Overcoming the Confidence Gap for Women [DealBook]
KPMG's Lynne Doughtie is featured: "Women do tend to be collaborative, and that is important in a world and a work force that is changing so fast. The challenge in most organizations is to innovate and adapt. An autocratic style doesn’t serve that. You need different perspectives at the table from diverse backgrounds."

Small Firms Slower to Adopt New Internal-Control Guidelines [CFOJ]
According to an Audit Analytics study, two-fifths of companies with values of $75 million to $700 million are using the updated COSO framework.
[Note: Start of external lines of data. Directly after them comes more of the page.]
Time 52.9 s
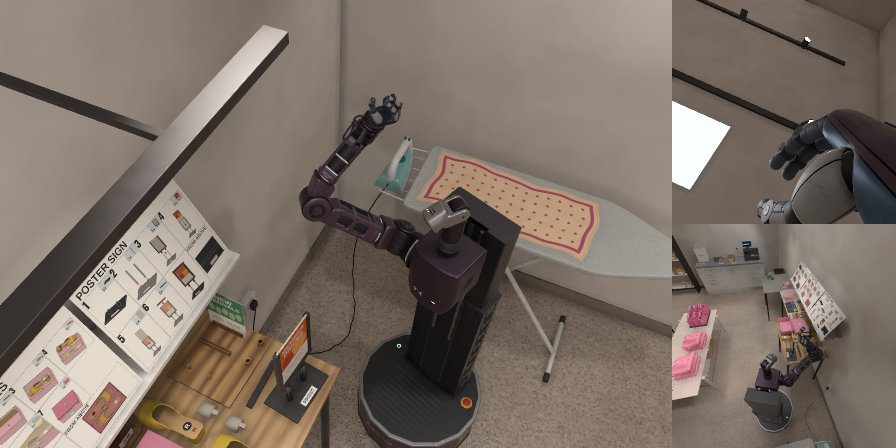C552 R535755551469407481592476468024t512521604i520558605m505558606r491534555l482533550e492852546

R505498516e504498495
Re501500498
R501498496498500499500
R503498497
And the SEC doesn't seem to concerned: "The Securities and Exchange Commission said it wouldn’t require companies to explain use of the old standards this year, but may demand an explanation from those that don’t transition in the future. There’s 'no pressure' on small companies to adopt the new rules now, said Bob Hirth, chairman of the COSO Commission."

Get What You Need from Your Hands-Off Boss [HBR]
I'm sure at least a few of you have had a passive boss before: "They don’t know the details, they don’t want to know the details, and they don’t follow up. You might wonder what they do all day long." 

Ex-A.I.G. Chief Wins Bailout Suit, but Gets No Damages [DealBook]
According to Better Markets CEO Dennis Kelleher, moral victories don't count for much when Hank Greenberg is involved: "When you’re looking for $40 billion and you get zero, that’s the definition of a total loss. This lawsuit was always about Hank Greenberg wanting more money, and he spent millions of dollars on a superstar legal team to get it, but he lost.”

Shed a tear, Tim Hunt: crying at work is a good idea [The Guardian]
The blurred lines between work and home life have led to "stress from home spilling over into the office."   

California Assemblyman Accidentally Votes For State Budget While On Facebook [CBS]
And then tweeted about it, naturally.